He still says he gets it, that he's ready.
It's all right there for Boyd. He's just a month away from hearing his name called in the NFL Draft, the football dream come to life. He's almost finished with the event's build-up -- referred to endlessly as "the process" -- and there are parts he's enjoyed, others he'd prefer to tune out. His detractors consistently return to his days at Clemson, regularly ignoring statistics and accolades and focusing in on the age-old checklist items: size, physical tools and how will offensive coordinator Chad Morris' offensive schemes and reads translate on the next level.
A few years ago, the Tigers' high-scoring attack, which relies on pace (81.5 plays per game in 2013), quick reads and putting its best players in space, might have been considered "gimmick", but even with the evolution of the read-option and the blurring lines between NFL and college playbooks, there's still the matter of translation. How will Boyd adjust? How does he project? Can he go through his progressions, finding the third and fourth options, at an acceptable rate? Did Morris' system prepare him for the quick decision-making that is absolutely vital at the sports' highest level?
Boyd has heard every question -- at the NFL Combine, in media interviews, reading newspaper clippings -- and that line of thinking led him to ask Mastrole to draw something up on that board. But he understood it; he believes that he eventually will grasp everything thrown his way.
"You actually get fed all the stuff from the outside sources saying, 'You don't know as much as you think you know.' But when we actually sit down and write things down, there's not even a lot that we necessarily need to learn about this system. We know everything about our system," said Boyd, who was in town to film "The Panel," FOX Sports South's draft prospect show. "We know more things than we thought we knew heading into this process. ... It's like, you start to think that (NFL schemes) are over your head a little bit because you've got all these different thoughts being put into you. But it's been kinda funny to see how that works out.

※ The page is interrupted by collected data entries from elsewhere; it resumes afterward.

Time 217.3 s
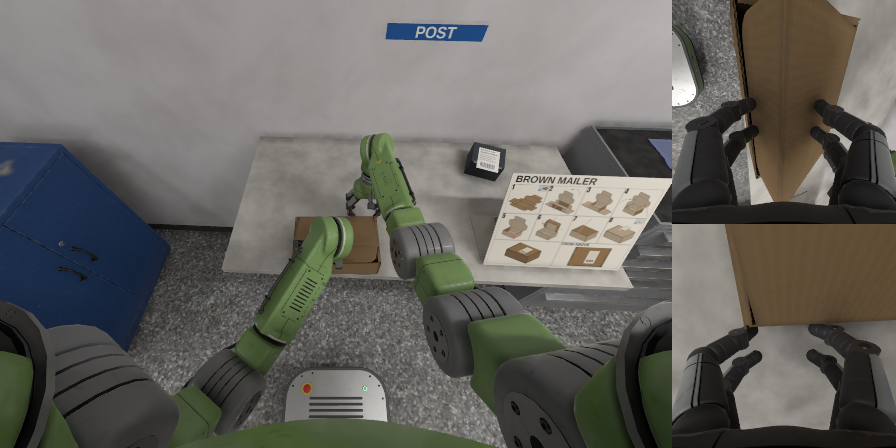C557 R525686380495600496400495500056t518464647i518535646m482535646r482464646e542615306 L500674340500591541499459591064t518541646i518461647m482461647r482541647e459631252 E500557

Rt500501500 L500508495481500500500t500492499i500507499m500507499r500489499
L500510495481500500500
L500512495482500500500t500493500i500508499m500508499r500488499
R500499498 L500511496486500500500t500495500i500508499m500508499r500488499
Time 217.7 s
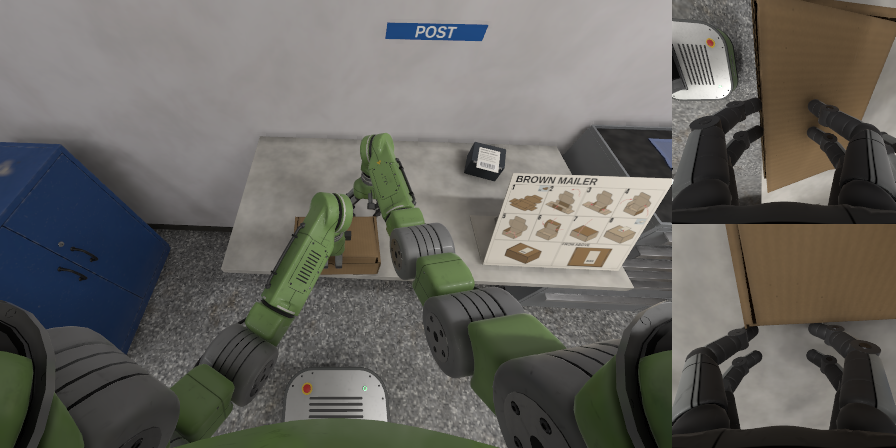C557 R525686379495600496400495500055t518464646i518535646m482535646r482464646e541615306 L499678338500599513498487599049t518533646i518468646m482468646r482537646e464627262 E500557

"Sometimes the media thinks a player knows more just because it looks more complex, when in actuality the best part about playing in the system that we played in and being so successful is that we've seen everything. We've seen every coverage. We've seen every type of coordinator and how they're going to adjust to it."
In the latest mock drafts, which, granted, can fluctuate from week to week, Boyd is generally projected to be a second-day pick. That can be a tough pill to swallow for the ACC's all-time touchdown leader who was projected as a potential first-round pick just a year ago, but that's the consensus opinion. In the official NFL Combine rundown on Boyd, his perceived weaknesses include:
-- "Lacks ideal height and weight"
-- "Did not take snaps under center in a pistol, read-option offense"

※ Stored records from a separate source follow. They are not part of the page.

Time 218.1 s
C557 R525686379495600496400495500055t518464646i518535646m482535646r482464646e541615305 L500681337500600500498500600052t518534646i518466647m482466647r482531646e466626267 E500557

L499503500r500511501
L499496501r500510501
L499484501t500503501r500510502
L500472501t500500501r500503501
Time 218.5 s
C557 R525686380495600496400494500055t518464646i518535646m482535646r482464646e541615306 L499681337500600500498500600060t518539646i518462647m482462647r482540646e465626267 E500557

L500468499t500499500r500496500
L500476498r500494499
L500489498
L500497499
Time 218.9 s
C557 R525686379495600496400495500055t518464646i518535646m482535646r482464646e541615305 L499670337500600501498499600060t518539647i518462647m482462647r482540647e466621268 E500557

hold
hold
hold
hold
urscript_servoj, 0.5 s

-- "Production was inflated by NFL-caliber skill players"
-- "Will require patience in adapting to pro-style passing"
Boyd completed his redshirt senior year with 11,904 career passing yards and 133 total touchdowns to 39 interceptions -- making him arguably the most productive quarterback in conference history, a league that has produced Manuel, Philip Rivers and, to some extent, Russell Wilson (played senior year at Wisconsin) over the past decade or so -- but his troubles this offseason really began to take shape in the Senior Bowl, where at least one scout called him "undraftable." Perceptions matters during the process. That evaluation may be ridiculously harsh criticism or a simple smokescreen in the NFL's season of player-related smokescreens, but Boyd heard it.
After spending years developing a repertoire with NFL-caliber offensive talent Sammy Watkins, Martavis Bryant, DeAndre Hopkins (Texans) and Andre Ellington (Cardinals), Boyd can not deny the talent coach Dabo Swinney put around him at Clemson. He wouldn't want to. But, to him, his struggles down in Mobile, Ala., can also be tracked back to his old teammates, and not just their physical talents: his game is built on timing and communication. In a week-long de facto scouting camp where agents shuffle their prospects in and out, Boyd never found his comfort zone.

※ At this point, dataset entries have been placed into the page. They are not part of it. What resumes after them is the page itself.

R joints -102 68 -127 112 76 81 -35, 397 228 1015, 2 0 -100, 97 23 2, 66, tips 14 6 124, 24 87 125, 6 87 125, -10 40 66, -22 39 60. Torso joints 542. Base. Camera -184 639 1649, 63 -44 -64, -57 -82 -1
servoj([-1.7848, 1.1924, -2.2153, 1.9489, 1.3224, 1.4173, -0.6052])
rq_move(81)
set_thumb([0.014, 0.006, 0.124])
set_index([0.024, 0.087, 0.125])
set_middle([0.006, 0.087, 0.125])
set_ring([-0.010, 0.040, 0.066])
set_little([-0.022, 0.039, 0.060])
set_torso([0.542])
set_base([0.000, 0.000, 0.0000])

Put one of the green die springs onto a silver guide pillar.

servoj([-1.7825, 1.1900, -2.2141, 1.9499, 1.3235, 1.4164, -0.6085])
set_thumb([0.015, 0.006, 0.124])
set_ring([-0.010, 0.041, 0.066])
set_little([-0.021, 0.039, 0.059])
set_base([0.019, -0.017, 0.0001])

"You've got so many outside perspectives who aren't even that in tune to football, who aren't even that close. You might get one opinion and say, 'Yeah OK, that sounds good enough to sell papers,' instead of listening to the whole angle of it," Boyd said. "Like, it's funny, because people will talk about (my) Senior Bowl and how that went, but they won't look at a whole career. We had Senior Bowl practices, and I don't ever make excuses, but you know you lose six receivers throughout the course of practice, when it comes to the game you've got a guy who plays here and you flew in two guys from this team or that team the same day of the game, you expect to be successful? It doesn't really work like that."
It doesn't, but there's no changing that now, though. Boyd can only put his best foot forward through the back stretch of this process (mostly through media availability) and hope for the best professional situation possible, more than likely as a backup to kick off his career.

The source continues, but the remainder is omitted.